A alienação da qual Raul fala não é apenas social, mas profunda. É o adormecimento do olhar, da escuta, do sentir. Viver, para esse personagem, se transformou numa sequência de gestos automáticos. Uma existência que acontece, mas que não é realmente vivida. Ele diz: "Eu acho tudo isso um saco. É você olhar no espelho, se sentir um grandessíssimo idiota, saber que é humano, ridículo, limitado". Há algo de profundamente humano nesse estranhamento como se ele finalmente percebesse o quanto estava ocupado em ser alguém que os outros reconhecessem, sem nunca se perguntar se era isso que realmente queria ser.


Ao recusar “sentar no trono de um apartamento com a boca escancarada, cheia de dentes, esperando a morte chegar”, Raul rompe com essa lógica. Ele escolhe não aceitar a existência domesticada, ainda que confortável. E é nesse ponto que a música encontra sua transcendência: na recusa em se contentar com uma vida que parece plena, mas que internamente está desabitada.

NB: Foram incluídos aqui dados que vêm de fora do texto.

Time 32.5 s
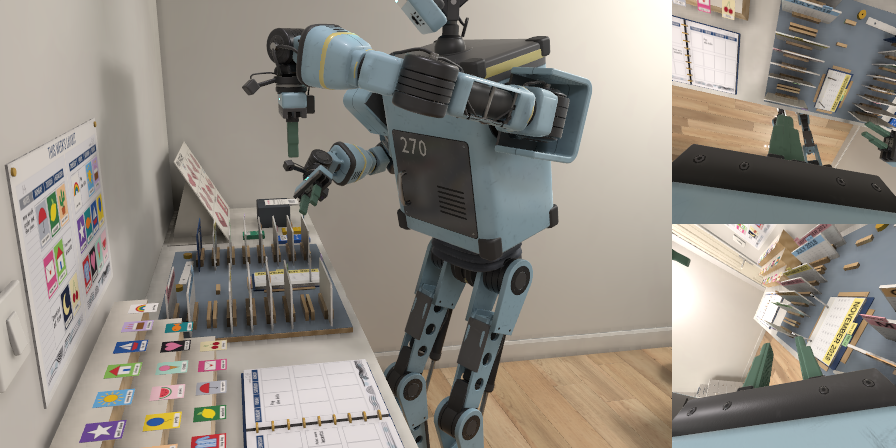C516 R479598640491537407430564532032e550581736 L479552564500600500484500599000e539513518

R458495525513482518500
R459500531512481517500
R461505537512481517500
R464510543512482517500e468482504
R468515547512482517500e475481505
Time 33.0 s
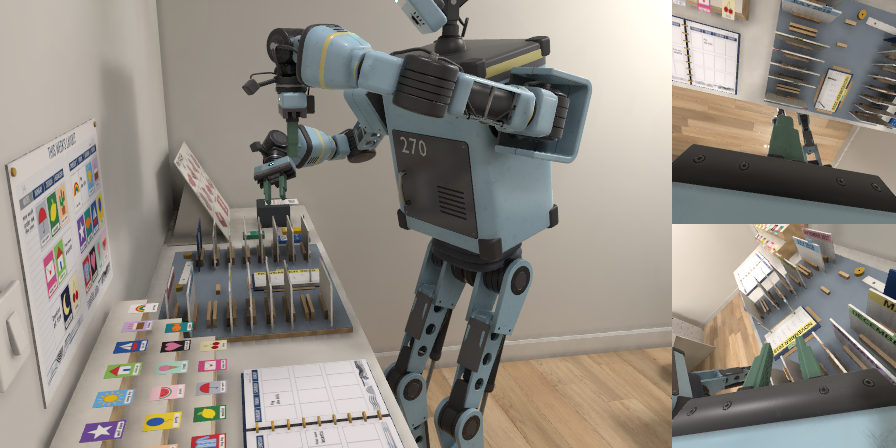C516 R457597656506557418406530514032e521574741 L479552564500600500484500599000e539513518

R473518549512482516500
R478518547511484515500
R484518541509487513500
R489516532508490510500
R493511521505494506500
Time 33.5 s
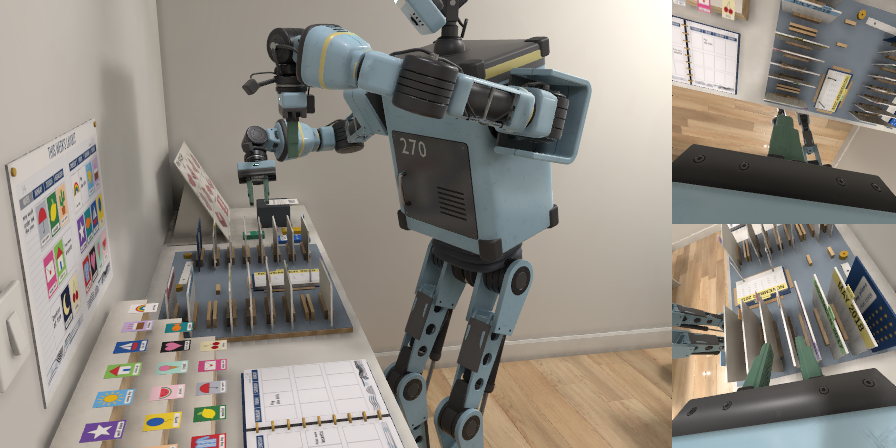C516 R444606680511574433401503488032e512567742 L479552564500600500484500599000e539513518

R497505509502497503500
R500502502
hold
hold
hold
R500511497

O último verso, aparentemente enigmático, é uma chave para compreender esse deslocamento: “No cume calmo do meu olho que vê, assenta a sombra sonora dum disco voador.” Essa imagem surreal, quase psicodélica, pode ser lida como um convite ao olhar que se eleva à capacidade de ver além das cercas, dos quintais, dos pequenos limites que nos separam de nós mesmos. O disco voador, nesse contexto, é metáfora para o espanto, para o mistério, para o desconhecido que nos habita e que insistimos em evitar quando nos contentamos com uma vida previsível.


Raul canta, sem metáforas delicadas, o que muitos sentem mas não sabem nomear: que nem todo sucesso é conquista, e que às vezes o pior fracasso é o que vem disfarçado de vitória. Ele fala da angústia de quem teve tudo, mas percebe que nada disso basta e que talvez a verdadeira revolução não seja mudar de vida, mas acordar dentro dela.

 Raul Seixas Ouro de tolo

Talvez o que mais assuste não seja o fracasso, mas descobrir que o sucesso também não basta.


Se uma música ou um filme insiste em você dias depois, talvez esteja tocando algo que ainda não foi nomeado algo que te chama a escutar, não lá fora, mas dentro.